Edited by: Maya M. Haidar

 

Clothing: an all-pervasive manifestation of crucial discourses of modesty, fashion, class, gender and identity, to name just a few markers of our selves. Can what we wear serve as a way to break free from societal norms? Can it also be used as a tool to perpetuate rigid categorisations in society? How do we begin to think about these social bodies that lie in our wardrobes?

In India, historical depictions of women and men in paintings and sculptures, like the black and white images of the Mauryan and Sunga (around 300 BCE) and Gupta periods (7th to 8th century), show both women and men wearing unstitched pieces of cloth. Apart from certain instances of women wearing blouses (in many parts of the country, women were bare chested), there were no clear demarcations between clothing for men and women during the Mauryan and Gupta eras. With an increasing confluence of interactions with people from different cultures—Arab, Chinese, Greek—ideas of fashion in the subcontinent changed. Indians started to wear stitched garments, and later adopted the salwaar kameez, under Mughal rule. By the 19th century, the influence of Victorian styles led to the adoption of blouses. These changes gradually introduced a different and rigiddly demarcated style of wearing garments for men and women.

The story proceeds until just after Independence, which saw the proliferation of Western clothing.
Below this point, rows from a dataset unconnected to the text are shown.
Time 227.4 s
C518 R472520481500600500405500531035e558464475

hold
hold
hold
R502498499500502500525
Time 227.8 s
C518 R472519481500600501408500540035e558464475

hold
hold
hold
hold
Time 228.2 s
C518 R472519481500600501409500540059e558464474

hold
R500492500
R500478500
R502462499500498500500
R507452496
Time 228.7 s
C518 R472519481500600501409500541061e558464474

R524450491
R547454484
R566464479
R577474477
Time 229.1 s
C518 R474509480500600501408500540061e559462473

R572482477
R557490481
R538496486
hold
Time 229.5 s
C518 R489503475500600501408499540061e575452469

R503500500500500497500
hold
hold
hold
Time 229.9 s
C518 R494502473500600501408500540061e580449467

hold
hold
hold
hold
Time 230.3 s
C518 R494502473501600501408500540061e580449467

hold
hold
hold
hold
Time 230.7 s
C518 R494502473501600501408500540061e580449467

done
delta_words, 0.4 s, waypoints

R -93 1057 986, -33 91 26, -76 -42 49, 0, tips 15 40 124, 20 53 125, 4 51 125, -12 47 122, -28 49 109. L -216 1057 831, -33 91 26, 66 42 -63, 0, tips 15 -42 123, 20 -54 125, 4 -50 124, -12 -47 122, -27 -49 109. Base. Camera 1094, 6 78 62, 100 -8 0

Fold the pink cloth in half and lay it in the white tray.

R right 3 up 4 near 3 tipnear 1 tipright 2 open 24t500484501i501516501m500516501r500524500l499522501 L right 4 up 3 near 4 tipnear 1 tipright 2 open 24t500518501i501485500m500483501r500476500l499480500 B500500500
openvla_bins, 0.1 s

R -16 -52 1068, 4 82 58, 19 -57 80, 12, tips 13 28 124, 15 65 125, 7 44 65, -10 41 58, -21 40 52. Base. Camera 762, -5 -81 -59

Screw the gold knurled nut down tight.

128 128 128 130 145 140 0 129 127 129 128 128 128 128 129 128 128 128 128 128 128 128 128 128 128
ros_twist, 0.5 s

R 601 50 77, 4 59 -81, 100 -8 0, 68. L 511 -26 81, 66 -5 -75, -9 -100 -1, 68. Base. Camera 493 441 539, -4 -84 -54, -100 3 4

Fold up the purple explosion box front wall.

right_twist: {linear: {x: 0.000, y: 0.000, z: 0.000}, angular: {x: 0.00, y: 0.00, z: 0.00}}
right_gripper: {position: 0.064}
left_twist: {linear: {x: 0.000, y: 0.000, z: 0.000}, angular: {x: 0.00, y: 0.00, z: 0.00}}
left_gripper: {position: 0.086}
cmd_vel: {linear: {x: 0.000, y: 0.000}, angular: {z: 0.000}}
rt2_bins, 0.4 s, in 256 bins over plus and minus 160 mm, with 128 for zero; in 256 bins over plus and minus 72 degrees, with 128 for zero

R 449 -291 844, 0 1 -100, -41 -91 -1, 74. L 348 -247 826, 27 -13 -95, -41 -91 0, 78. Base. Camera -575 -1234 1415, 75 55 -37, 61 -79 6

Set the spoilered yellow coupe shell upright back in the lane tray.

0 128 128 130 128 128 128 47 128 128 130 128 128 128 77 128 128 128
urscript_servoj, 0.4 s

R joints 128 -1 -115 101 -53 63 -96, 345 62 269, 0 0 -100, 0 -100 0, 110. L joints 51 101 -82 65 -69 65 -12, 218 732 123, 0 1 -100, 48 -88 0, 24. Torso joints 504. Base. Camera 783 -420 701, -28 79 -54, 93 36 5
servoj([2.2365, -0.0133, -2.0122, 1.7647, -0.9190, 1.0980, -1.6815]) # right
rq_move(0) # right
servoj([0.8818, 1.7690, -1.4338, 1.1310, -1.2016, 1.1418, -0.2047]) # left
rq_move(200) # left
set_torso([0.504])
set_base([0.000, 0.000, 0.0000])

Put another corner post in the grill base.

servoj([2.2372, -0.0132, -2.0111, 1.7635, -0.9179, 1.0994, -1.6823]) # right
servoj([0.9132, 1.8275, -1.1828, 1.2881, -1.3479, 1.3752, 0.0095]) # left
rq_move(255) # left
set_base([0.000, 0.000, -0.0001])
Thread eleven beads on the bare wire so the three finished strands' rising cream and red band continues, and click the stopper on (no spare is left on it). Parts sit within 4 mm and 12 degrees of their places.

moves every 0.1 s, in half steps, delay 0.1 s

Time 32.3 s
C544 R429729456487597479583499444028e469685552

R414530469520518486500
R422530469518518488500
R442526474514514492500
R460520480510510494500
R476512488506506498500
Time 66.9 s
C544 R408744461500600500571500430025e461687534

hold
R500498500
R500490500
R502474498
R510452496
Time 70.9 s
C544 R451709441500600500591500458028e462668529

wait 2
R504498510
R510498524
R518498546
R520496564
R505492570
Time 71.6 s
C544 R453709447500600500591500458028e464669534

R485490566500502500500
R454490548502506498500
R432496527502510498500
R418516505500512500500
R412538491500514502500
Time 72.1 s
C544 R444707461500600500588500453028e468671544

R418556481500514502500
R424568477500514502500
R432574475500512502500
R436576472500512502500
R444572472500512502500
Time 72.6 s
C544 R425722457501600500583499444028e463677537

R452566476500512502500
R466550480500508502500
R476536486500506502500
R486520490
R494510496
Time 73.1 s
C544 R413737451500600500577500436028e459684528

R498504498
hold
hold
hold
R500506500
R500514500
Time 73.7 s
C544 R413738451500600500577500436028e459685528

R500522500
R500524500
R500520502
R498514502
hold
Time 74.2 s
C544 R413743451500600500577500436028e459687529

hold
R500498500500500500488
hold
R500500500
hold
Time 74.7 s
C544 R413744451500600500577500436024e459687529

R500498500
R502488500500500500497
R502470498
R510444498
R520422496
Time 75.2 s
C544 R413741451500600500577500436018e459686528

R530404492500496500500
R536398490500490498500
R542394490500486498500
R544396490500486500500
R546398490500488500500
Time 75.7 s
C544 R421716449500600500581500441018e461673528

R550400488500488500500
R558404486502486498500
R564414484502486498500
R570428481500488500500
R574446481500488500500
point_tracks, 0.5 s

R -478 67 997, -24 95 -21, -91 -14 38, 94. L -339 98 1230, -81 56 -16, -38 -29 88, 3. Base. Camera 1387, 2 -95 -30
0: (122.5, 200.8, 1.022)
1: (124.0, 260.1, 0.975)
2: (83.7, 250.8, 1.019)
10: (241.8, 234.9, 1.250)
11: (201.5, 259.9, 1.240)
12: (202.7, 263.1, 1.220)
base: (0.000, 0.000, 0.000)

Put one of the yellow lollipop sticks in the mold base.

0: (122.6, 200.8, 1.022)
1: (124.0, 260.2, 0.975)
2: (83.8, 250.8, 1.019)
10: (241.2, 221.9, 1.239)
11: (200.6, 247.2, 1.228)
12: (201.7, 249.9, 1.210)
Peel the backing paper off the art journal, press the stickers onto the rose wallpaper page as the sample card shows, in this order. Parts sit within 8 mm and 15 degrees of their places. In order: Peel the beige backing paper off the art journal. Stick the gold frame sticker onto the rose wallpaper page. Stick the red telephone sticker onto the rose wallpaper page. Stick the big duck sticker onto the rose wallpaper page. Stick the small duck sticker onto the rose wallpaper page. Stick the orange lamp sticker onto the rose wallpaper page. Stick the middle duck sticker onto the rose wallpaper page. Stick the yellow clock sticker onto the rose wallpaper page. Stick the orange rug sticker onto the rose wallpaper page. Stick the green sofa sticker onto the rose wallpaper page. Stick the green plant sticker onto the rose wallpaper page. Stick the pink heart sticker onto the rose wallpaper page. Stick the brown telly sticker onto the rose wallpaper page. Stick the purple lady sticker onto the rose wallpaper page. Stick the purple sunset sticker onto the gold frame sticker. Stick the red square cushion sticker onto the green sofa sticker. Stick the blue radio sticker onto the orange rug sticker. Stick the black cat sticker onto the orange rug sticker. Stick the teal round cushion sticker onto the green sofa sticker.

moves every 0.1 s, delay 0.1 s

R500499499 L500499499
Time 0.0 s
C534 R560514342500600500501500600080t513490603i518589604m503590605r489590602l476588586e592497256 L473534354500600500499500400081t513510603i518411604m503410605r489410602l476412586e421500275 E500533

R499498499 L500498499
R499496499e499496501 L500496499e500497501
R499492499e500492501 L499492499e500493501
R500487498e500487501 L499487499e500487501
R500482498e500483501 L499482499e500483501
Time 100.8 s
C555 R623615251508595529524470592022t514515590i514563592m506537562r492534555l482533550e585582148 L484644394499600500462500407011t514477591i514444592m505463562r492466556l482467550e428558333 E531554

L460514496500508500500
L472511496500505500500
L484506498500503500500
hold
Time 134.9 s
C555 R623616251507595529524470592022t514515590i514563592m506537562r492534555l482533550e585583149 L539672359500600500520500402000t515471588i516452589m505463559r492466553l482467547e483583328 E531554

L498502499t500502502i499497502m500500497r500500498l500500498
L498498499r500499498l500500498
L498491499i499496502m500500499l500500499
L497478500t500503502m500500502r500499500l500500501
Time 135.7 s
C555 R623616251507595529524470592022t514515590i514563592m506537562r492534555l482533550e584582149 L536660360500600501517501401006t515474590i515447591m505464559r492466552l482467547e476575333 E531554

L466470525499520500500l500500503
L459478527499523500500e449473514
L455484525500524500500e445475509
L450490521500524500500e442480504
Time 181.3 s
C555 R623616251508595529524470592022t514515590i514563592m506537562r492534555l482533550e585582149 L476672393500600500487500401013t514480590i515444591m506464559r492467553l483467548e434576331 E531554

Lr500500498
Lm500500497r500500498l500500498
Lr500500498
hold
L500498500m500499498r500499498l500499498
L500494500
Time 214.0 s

While initially, Western clothing also had clear demarcations between male and female attire, women, over the years, began to step into men’s clothing. They broke boundaries by sporting pants, shorts, formal jackets, blazers and ties. Today, even though in many parts of the country women are still restricted from wearing non-traditional clothes and their attire heavily policed by family norms and propriety, it is a fairly common sight to see girls and women (especially the youth) in clothing that cuts across gendered categories. 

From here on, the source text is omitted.